As I sit here at the end of Father’s Day, I have a bittersweet taste in my mouth reminded of some childhood trauma that I still carry with me today.  It’s been roughly eight months since I’ve had regular interaction with my father and I can’t say that I feel too good about that.

I was reminded of the gulf between us when out of the blue, he called to speak to my daughter, who had reached out to him last week.  It felt like he was calling from 10,000 miles away, which is funny, because he actually was.  Literally he was calling from Israel, where he takes his summer vacation from his university professorship in the NY area.

Writing about the things that matter most sometimes pisses people off.  But there is no way to reach for the deeper truth, for the understanding, and yes, ultimately for the healing, if we choose to turn a blind eye to the events of our lives that have made us who we are.

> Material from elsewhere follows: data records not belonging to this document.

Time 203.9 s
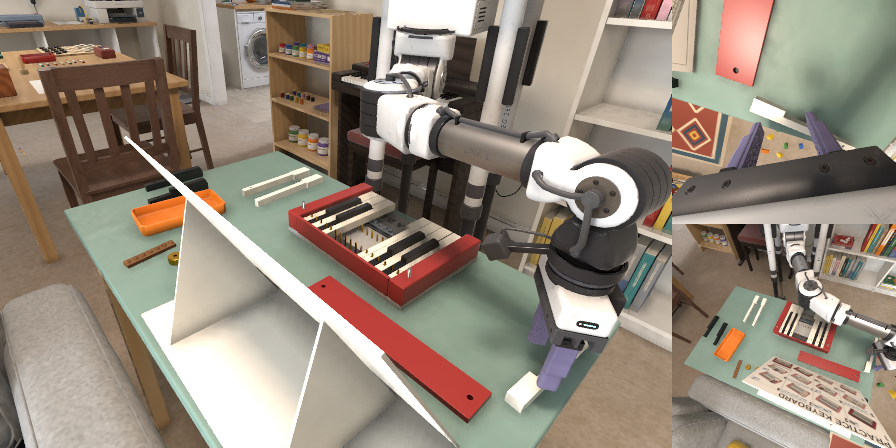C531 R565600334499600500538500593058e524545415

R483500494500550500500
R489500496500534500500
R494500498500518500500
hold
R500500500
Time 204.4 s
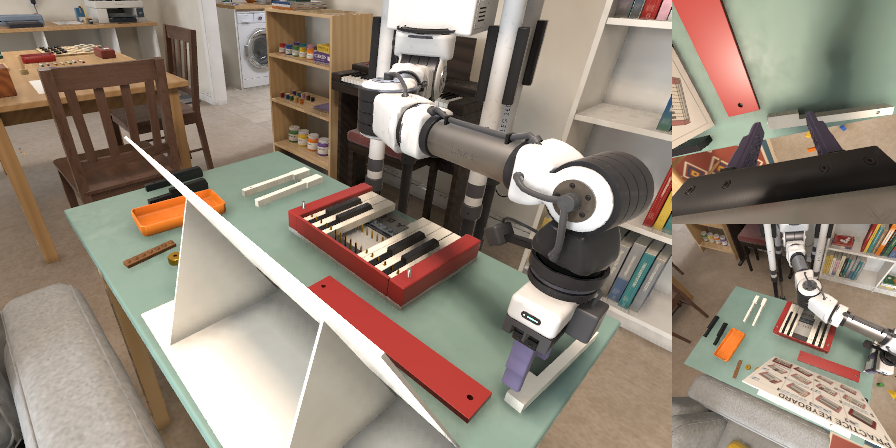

I don’t need to bore you with the nasty specifics here.  Suffice it to say I am the product of a difficult and traumatic breakup that my parents went through when I was 16, and our family was ripped apart as a result.  As I sit here in the soft, sweet after glow of a Father’s Day/Graduation dinner for my honey, his children, brothers and father which we all shared at my (now our) home, I am reminded that no matter what twists and turns our lives take, no matter how far down the rabbit hole we are likely to travel, it is never too far, and more importantly, it is never too late to allow joy and love in.

So Papa, if you are reading this (since I missed your call) I wish you a very happy Father’s Day.  And even though we are 10,000 miles away, it is never too late to close that distance.  We are really only a heartbeat apart.

2 Responses to A Heartbeat Apart
  1. Jenn Deutsch
    June 19, 2011 | 7:19 pm

    Love and hugs and support as always. I admire the way you can bare your soul to promote understanding, truth and healing. I admire the courage it takes to do this. Be who you are because you are special.

    • Diva-Mama
      June 20, 2011 | 8:39 pm

      I can’t imagine any other way of being and thank you for letting me know it resonates!